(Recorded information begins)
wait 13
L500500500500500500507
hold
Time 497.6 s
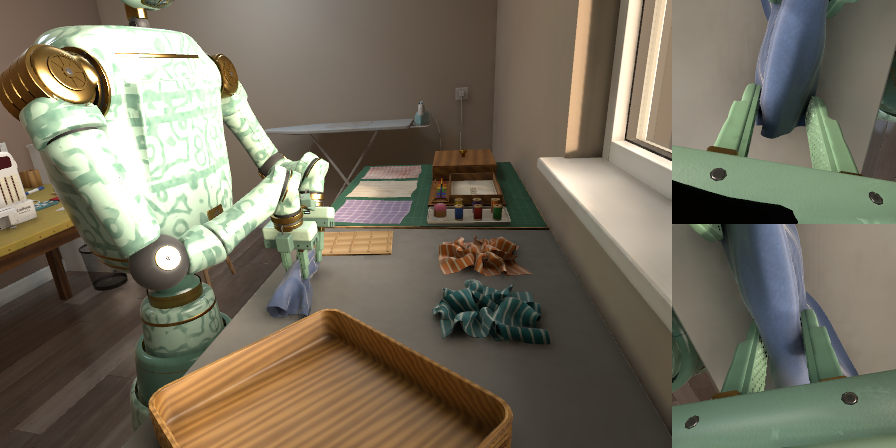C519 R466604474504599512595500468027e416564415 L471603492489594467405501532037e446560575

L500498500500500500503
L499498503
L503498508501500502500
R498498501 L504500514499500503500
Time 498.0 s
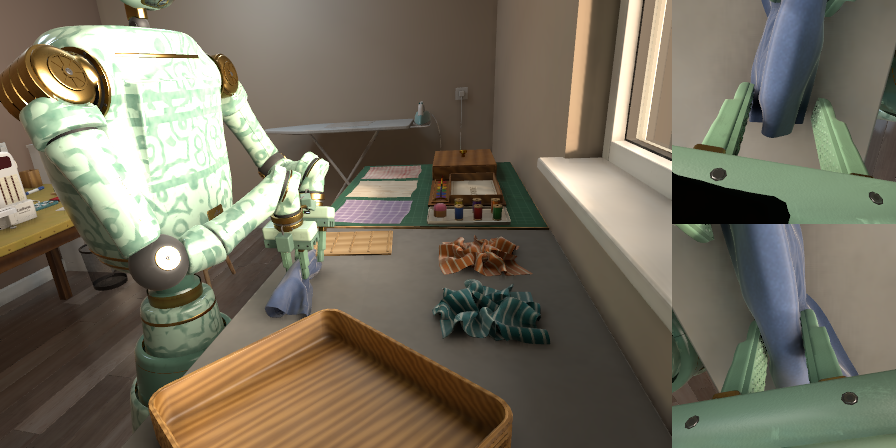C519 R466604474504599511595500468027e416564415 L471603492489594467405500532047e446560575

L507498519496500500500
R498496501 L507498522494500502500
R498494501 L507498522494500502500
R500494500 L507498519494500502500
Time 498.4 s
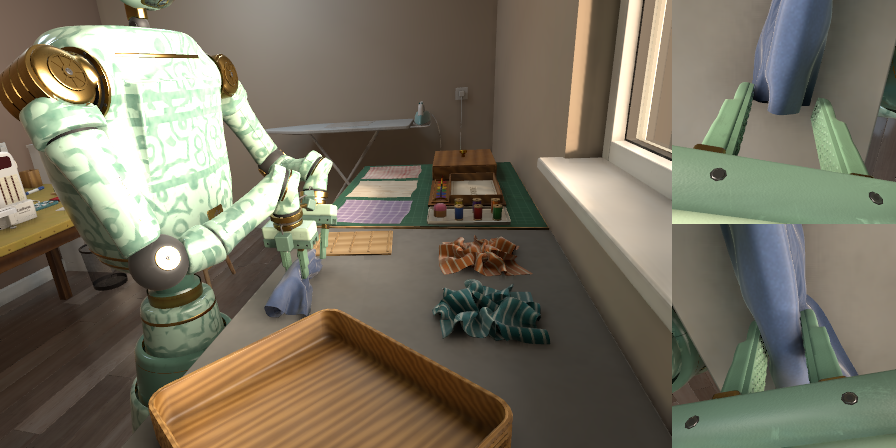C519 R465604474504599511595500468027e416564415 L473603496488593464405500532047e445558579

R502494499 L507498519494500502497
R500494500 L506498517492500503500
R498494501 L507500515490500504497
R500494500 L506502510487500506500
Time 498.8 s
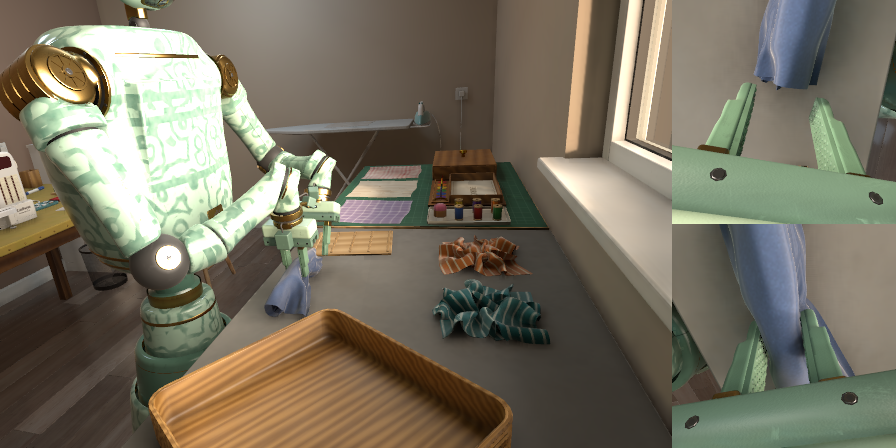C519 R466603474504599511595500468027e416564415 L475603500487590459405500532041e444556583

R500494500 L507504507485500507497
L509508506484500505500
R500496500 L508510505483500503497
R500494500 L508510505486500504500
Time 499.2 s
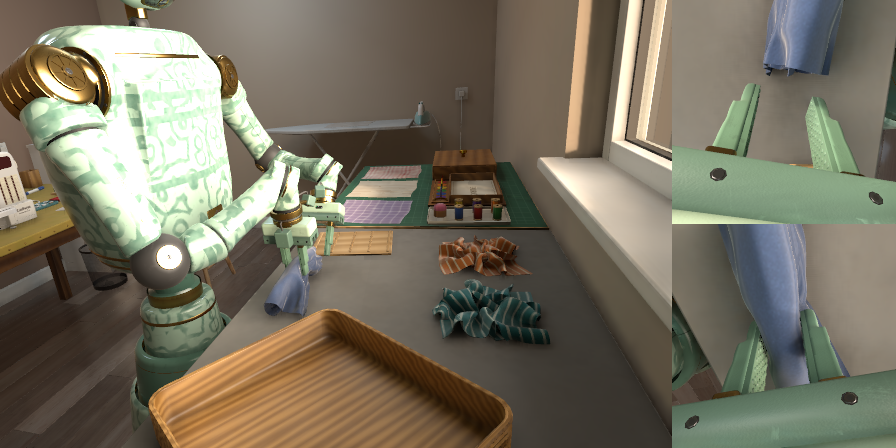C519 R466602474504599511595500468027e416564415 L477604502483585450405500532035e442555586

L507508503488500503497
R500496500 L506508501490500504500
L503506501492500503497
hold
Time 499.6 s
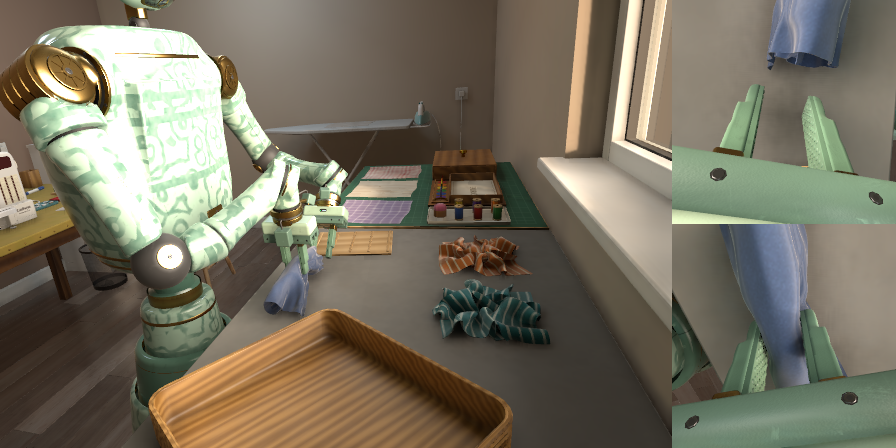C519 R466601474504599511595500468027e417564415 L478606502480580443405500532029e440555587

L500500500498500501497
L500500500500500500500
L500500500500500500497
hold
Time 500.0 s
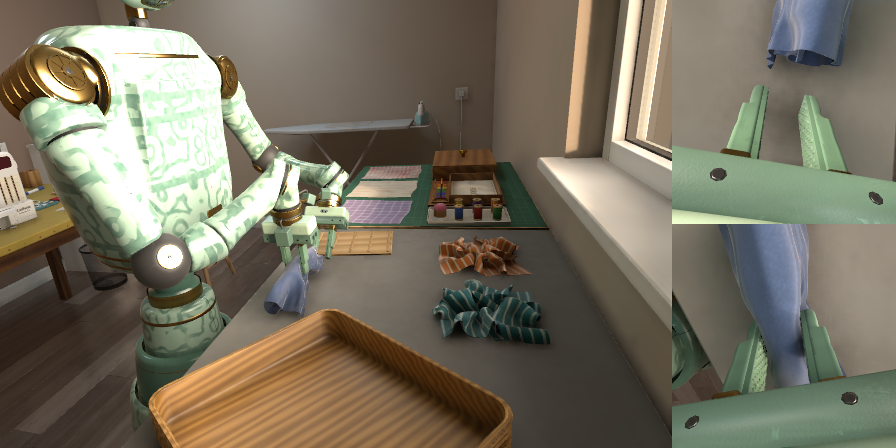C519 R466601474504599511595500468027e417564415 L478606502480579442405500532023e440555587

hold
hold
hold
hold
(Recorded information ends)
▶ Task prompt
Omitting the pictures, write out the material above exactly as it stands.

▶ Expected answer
wait 13
L500500500500500500507
hold
Time 497.6 s
C519 R466604474504599512595500468027e416564415 L471603492489594467405501532037e446560575

L500498500500500500503
L499498503
L503498508501500502500
R498498501 L504500514499500503500
Time 498.0 s
C519 R466604474504599511595500468027e416564415 L471603492489594467405500532047e446560575

L507498519496500500500
R498496501 L507498522494500502500
R498494501 L507498522494500502500
R500494500 L507498519494500502500
Time 498.4 s
C519 R465604474504599511595500468027e416564415 L473603496488593464405500532047e445558579

R502494499 L507498519494500502497
R500494500 L506498517492500503500
R498494501 L507500515490500504497
R500494500 L506502510487500506500
Time 498.8 s
C519 R466603474504599511595500468027e416564415 L475603500487590459405500532041e444556583

R500494500 L507504507485500507497
L509508506484500505500
R500496500 L508510505483500503497
R500494500 L508510505486500504500
Time 499.2 s
C519 R466602474504599511595500468027e416564415 L477604502483585450405500532035e442555586

L507508503488500503497
R500496500 L506508501490500504500
L503506501492500503497
hold
Time 499.6 s
C519 R466601474504599511595500468027e417564415 L478606502480580443405500532029e440555587

L500500500498500501497
L500500500500500500500
L500500500500500500497
hold
Time 500.0 s
C519 R466601474504599511595500468027e417564415 L478606502480579442405500532023e440555587

hold
hold
hold
hold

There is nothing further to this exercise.